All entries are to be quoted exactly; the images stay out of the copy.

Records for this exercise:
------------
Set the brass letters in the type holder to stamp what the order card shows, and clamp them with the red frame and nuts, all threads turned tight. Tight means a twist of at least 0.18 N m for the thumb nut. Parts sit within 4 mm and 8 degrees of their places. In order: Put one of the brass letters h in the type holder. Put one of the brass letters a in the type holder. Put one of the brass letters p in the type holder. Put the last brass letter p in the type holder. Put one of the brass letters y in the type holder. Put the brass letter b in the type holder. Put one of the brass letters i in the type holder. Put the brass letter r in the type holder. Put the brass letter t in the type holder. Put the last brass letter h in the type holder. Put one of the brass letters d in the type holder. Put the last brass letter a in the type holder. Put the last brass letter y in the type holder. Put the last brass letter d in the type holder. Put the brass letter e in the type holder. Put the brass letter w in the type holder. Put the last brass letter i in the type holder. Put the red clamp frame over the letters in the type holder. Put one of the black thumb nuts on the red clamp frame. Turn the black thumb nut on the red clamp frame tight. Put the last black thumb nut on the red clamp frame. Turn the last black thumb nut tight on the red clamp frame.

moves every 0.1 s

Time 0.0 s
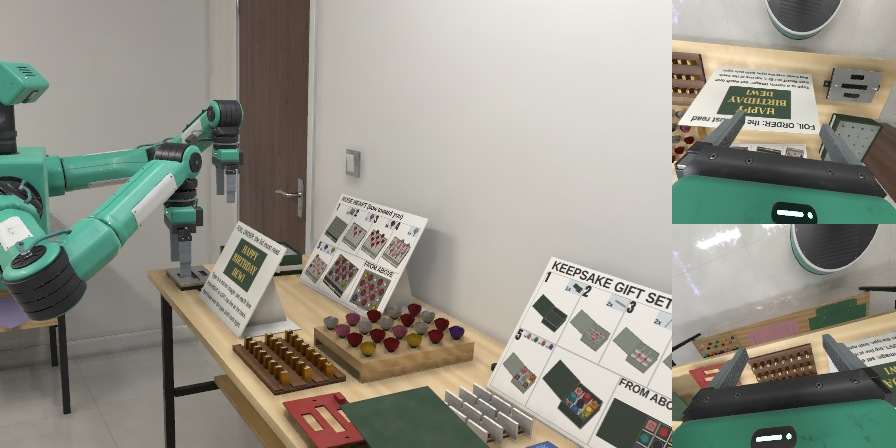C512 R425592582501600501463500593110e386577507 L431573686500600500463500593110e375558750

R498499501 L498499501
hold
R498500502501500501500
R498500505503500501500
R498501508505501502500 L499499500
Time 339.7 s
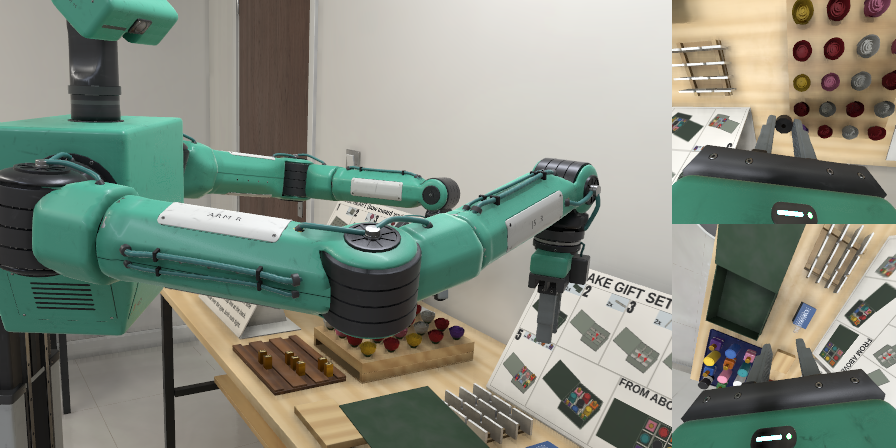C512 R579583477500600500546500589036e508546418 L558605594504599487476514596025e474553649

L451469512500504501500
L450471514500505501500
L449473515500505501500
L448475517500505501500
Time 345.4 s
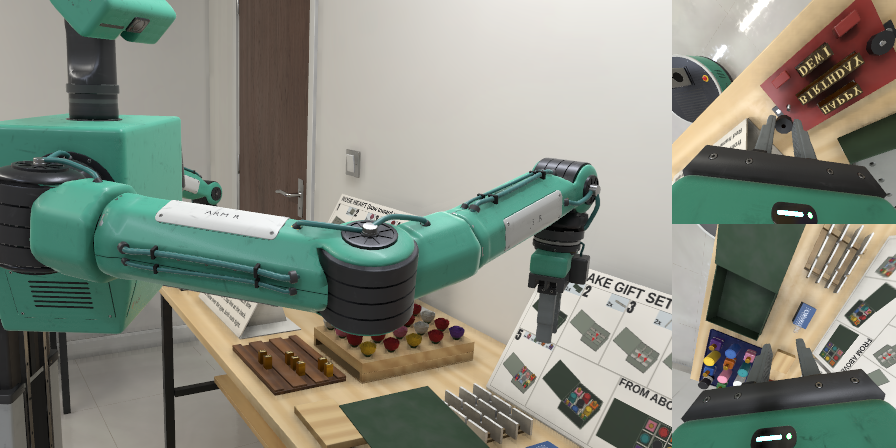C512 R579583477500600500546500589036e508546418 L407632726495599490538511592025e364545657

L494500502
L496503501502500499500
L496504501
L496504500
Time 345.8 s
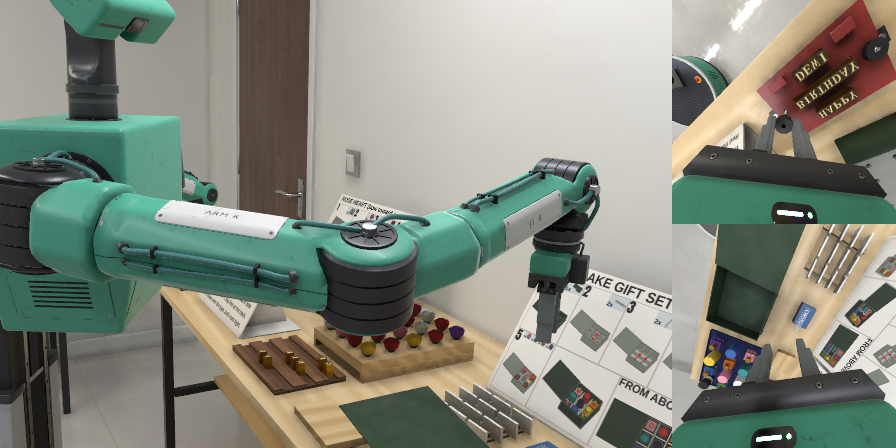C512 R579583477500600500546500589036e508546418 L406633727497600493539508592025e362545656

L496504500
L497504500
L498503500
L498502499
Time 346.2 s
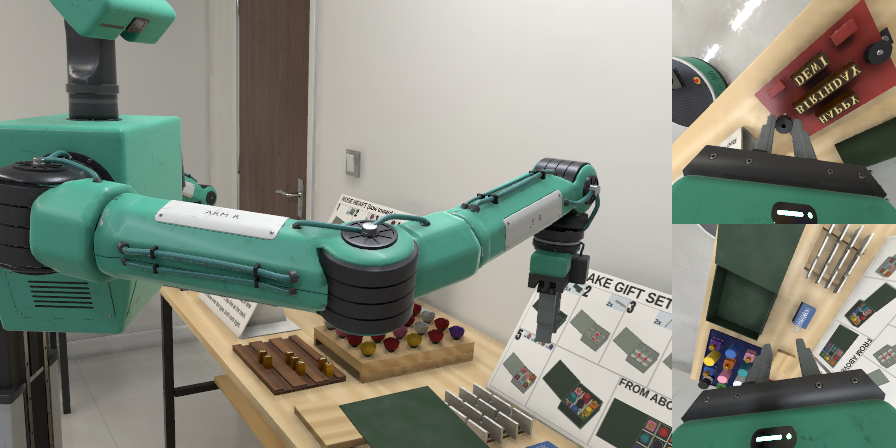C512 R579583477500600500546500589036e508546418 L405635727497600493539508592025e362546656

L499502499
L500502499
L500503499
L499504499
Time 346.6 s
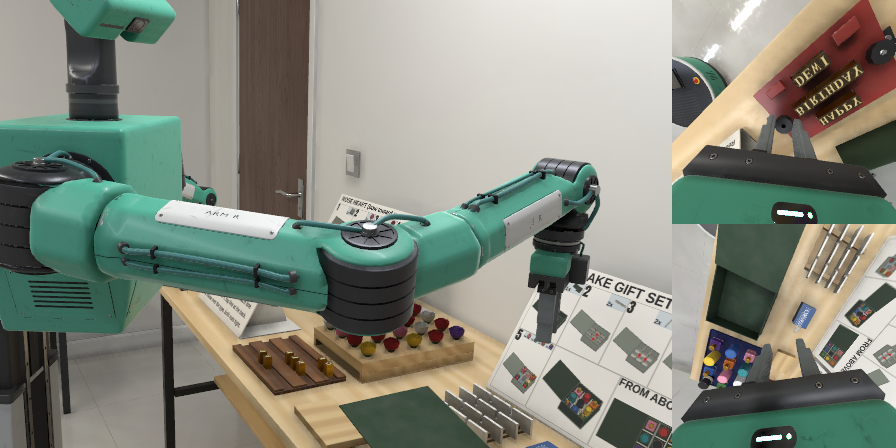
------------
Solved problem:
Set the brass letters in the type holder to stamp what the order card shows, and clamp them with the red frame and nuts, all threads turned tight. Tight means a twist of at least 0.18 N m for the thumb nut. Parts sit within 4 mm and 8 degrees of their places. In order: Put one of the brass letters h in the type holder. Put one of the brass letters a in the type holder. Put one of the brass letters p in the type holder. Put the last brass letter p in the type holder. Put one of the brass letters y in the type holder. Put the brass letter b in the type holder. Put one of the brass letters i in the type holder. Put the brass letter r in the type holder. Put the brass letter t in the type holder. Put the last brass letter h in the type holder. Put one of the brass letters d in the type holder. Put the last brass letter a in the type holder. Put the last brass letter y in the type holder. Put the last brass letter d in the type holder. Put the brass letter e in the type holder. Put the brass letter w in the type holder. Put the last brass letter i in the type holder. Put the red clamp frame over the letters in the type holder. Put one of the black thumb nuts on the red clamp frame. Turn the black thumb nut on the red clamp frame tight. Put the last black thumb nut on the red clamp frame. Turn the last black thumb nut tight on the red clamp frame.

moves every 0.1 s

Time 0.0 s
C512 R425592582501600501463500593110e386577507 L431573686500600500463500593110e375558750

R498499501 L498499501
hold
R498500502501500501500
R498500505503500501500
R498501508505501502500 L499499500
Time 339.7 s
C512 R579583477500600500546500589036e508546418 L558605594504599487476514596025e474553649

L451469512500504501500
L450471514500505501500
L449473515500505501500
L448475517500505501500
Time 345.4 s
C512 R579583477500600500546500589036e508546418 L407632726495599490538511592025e364545657

L494500502
L496503501502500499500
L496504501
L496504500
Time 345.8 s
C512 R579583477500600500546500589036e508546418 L406633727497600493539508592025e362545656

L496504500
L497504500
L498503500
L498502499
Time 346.2 s
C512 R579583477500600500546500589036e508546418 L405635727497600493539508592025e362546656

L499502499
L500502499
L500503499
L499504499
Time 346.6 s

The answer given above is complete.